Federal Court To Hear Utah's Appeal In Same-Sex Marriage Case
Utah’s law banning same sex marriage will be considered by a three judge panel in the Tenth Circuit Court of Appeals on Thursday. Last year, a federal district court judge overturned the law and the U.S. Supreme Court stayed that decision. Since then, similar laws in several other states have been toppled in federal courts, but Utah is the first state to argue an appeal.
Derek Kitchen and Moudy Sbeity are one of three gay couples who sued the state of Utah over its law banning same sex marriage. The couple will be in the courtroom to hear the state’s appeal. Derek says he’s confident the three judge panel will rule in their favor.
“To us we believe that gay and lesbian couples have a constitutional right to marry. We believe that was validated with Judge Shelby’s ruling on December 20th. I ‘m hopeful that the Tenth Circuit will uphold Judge Shelby’s ruling,” says Kitchen.

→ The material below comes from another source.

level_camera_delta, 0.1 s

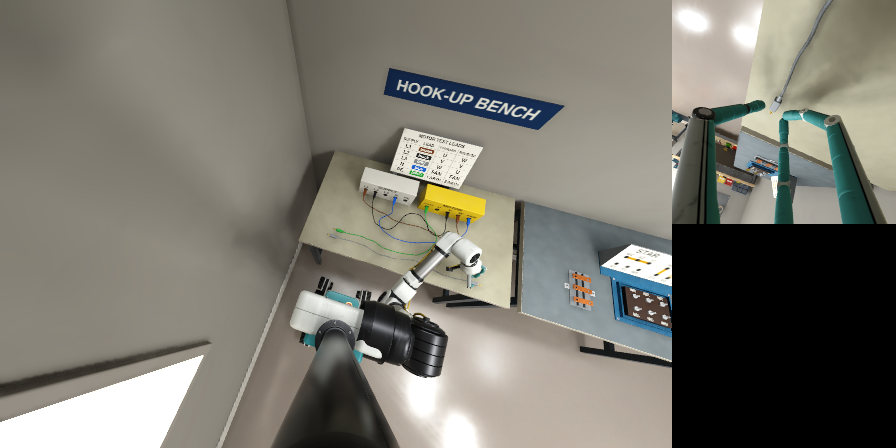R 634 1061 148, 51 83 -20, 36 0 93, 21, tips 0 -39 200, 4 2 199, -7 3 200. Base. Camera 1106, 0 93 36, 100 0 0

Federal District Court Judge Robert Shelby ruled that Utah’s law violated the rights of gay couples under the equal protection clause of the 14th amendment. Since the ruling, lawyers in the Utah Attorney General’s office have put substantial resources into crafting an appeal, but Moudy says he and Derek knew their fight for marriage equality would be a long one.
“I’m glad that they’re so passionate about their stance because this will make one hell of an argument. Or voices are going to be heard louder and clearer because of the opposition,” says Sbeity
Paul Mero is president of the Sutherland Institute, a conservative think tank based in Salt Lake City. As stated in the briefs that Utah attorneys filed with the Tenth Circuit Court, the state’s defense of its marriage law centers around the idea that the primary purpose of marriage is not to cultivate a loving relationship between two adults, but to procreate and raise children. Mero says the state needs to protect its interest.
“If there wasn’t a societal benefit to the traditional definition of marriage, there wouldn’t be a case at all because there wouldn’t even be a law. I think what the other side has to do frankly is to show that there is a state interest in same sex marriage,” says Mero.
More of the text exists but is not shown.